Replicating Immune-Mediated Rejection

To model what happens when a transplanted liver is rejected, the team perfused the mature tissueoid with allogeneic T cells - immune cells from a genetically mismatched donor. The result was a reproducible pattern of damage: reduced tissue viability, disruption of the endothelial layer, loss of hepatic cell markers, and elevated expression of HLA class I antigens, which immune cells use to identify foreign tissue.

The cytokine profile matched what is observed during clinical transplant rejection. Levels of interleukin-6, tumor necrosis factor-alpha, interleukin-1-beta, interferon-gamma, granzyme A, granzyme B, and perforin all increased substantially. These molecules are produced by activated T cells and natural killer cells during the cellular attack on transplanted tissue, and their elevation in the model mirrors what clinicians see in rejection episodes in actual patients.
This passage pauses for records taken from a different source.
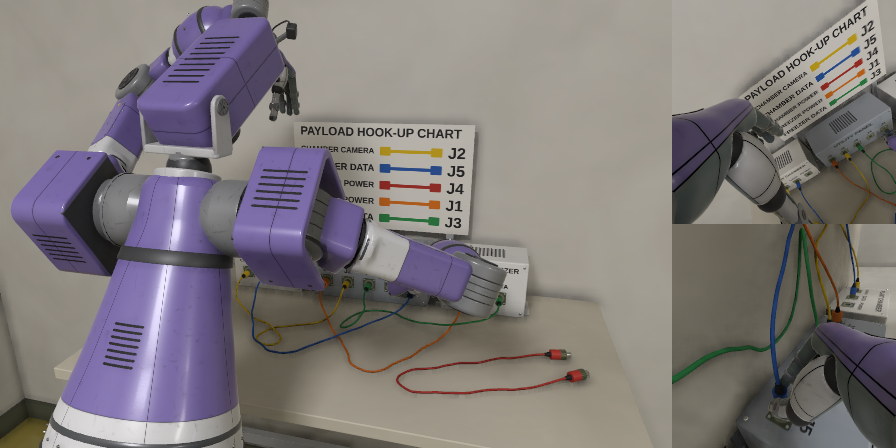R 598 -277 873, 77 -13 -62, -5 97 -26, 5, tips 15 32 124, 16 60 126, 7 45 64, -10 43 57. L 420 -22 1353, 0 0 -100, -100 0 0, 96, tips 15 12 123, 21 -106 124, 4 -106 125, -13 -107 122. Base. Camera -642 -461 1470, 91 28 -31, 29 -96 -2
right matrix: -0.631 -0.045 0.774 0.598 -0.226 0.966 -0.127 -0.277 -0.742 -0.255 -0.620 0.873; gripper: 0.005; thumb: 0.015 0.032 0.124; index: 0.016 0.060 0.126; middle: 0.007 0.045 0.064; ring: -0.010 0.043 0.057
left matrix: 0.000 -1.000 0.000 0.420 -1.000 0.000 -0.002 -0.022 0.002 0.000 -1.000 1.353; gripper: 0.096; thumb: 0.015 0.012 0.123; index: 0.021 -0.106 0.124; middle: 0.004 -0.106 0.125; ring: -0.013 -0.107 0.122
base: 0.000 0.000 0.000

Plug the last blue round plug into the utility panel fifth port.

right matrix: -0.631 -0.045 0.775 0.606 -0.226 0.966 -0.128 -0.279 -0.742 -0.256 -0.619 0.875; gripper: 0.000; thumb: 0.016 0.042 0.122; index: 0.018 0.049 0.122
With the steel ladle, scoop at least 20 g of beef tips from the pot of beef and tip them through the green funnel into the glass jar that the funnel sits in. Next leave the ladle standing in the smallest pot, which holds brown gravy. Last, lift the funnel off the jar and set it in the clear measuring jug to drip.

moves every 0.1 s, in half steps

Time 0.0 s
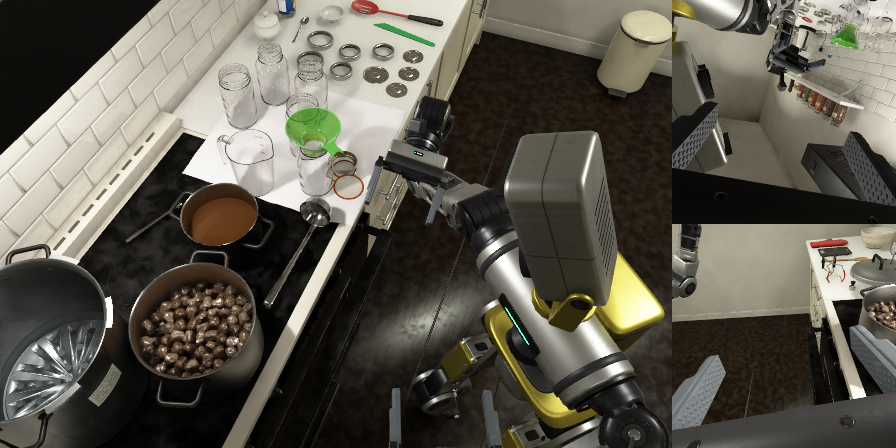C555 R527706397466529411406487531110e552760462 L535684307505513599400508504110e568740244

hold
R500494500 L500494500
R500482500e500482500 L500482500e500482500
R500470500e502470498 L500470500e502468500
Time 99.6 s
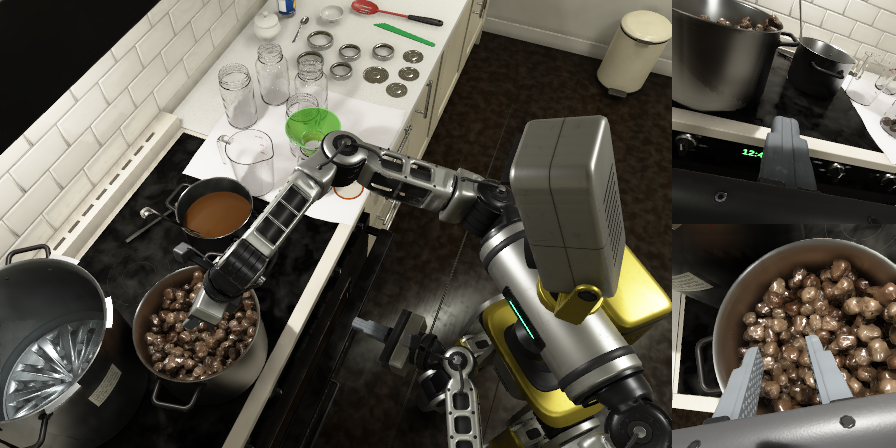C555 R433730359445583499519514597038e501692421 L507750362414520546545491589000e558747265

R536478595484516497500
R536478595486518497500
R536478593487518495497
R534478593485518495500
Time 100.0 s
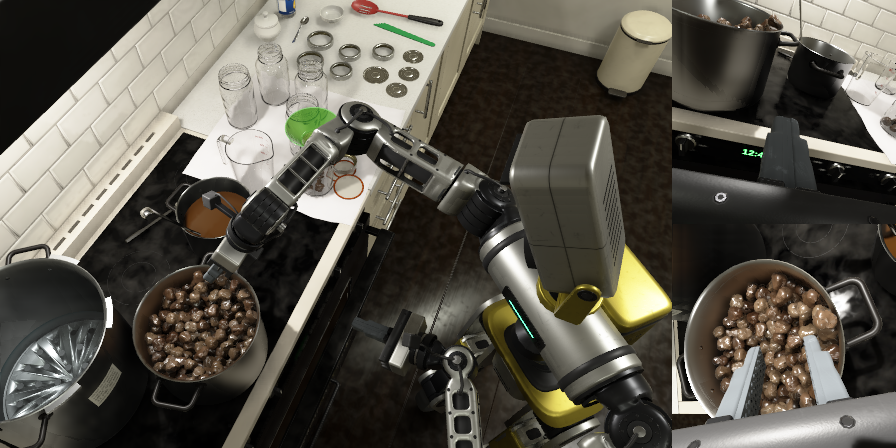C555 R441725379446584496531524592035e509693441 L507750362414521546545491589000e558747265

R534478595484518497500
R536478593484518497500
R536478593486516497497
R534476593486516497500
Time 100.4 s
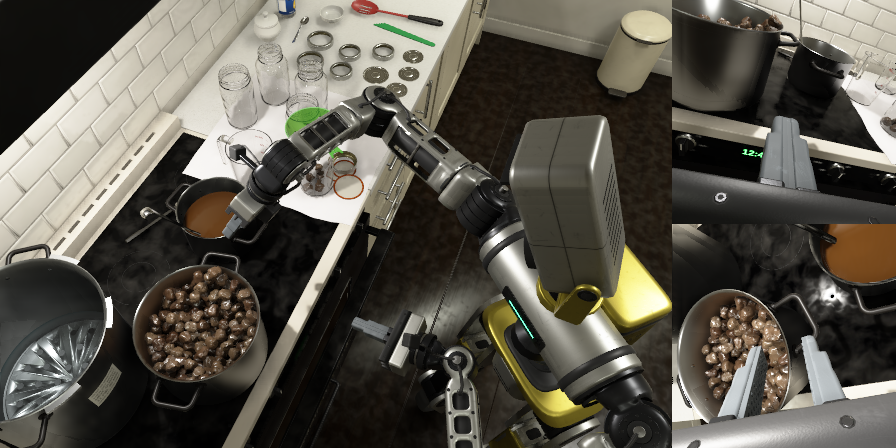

"This liver tissueoid-on-a-chip enables us to recreate key aspects of liver regeneration and immune-mediated rejection within a human-relevant, vascularized tissue architecture," said Dr. Abdul Rahim Chethikkattuveli Salih, first author of the publication.

Implications for Drug Development

"By integrating functional vasculature, multiple liver cell types, and immune responsiveness into a single platform, this system allows us to study transplant biology in a more physiologically meaningful way," added Dr. Vadim Jucaud, Principal Investigator at the Terasaki Institute. "This approach has the potential to support immunosuppressive drug evaluation and advance more personalized strategies for liver transplantation."

The platform's relevance for drug testing is significant. Immunosuppressive regimens currently used in transplantation - calcineurin inhibitors, mTOR inhibitors, corticosteroids - carry substantial side effects and do not prevent rejection in all patients. Testing candidate drugs requires a model that recapitulates human immune responses against human liver tissue. Animal models have provided some insight but diverge from human immunology in important ways. A human tissueoid system that reproducibly generates rejection responses offers a more direct testing environment.

Limitations and Next Steps

The tissueoid, while complex, is not a complete liver. It lacks the macroarchitectural organization of a full organ - the lobular structure, the zonation of metabolic functions, the portal-central vascular axis. The immune challenge tested was specific: allogeneic T cells added at a defined time point. The more complex dynamics of chronic rejection, involving persistent immune activation and progressive fibrosis over months, were not modeled. Translation from this laboratory system to clinical application will require extensive additional validation.

Source: The research was conducted at the Terasaki Institute for Biomedical Innovation by Dr. Vadim Jucaud's laboratory. First author: Dr. Abdul Rahim Chethikkattuveli Salih. This work honors the legacy of Dr. Paul I. Terasaki in organ transplantation research.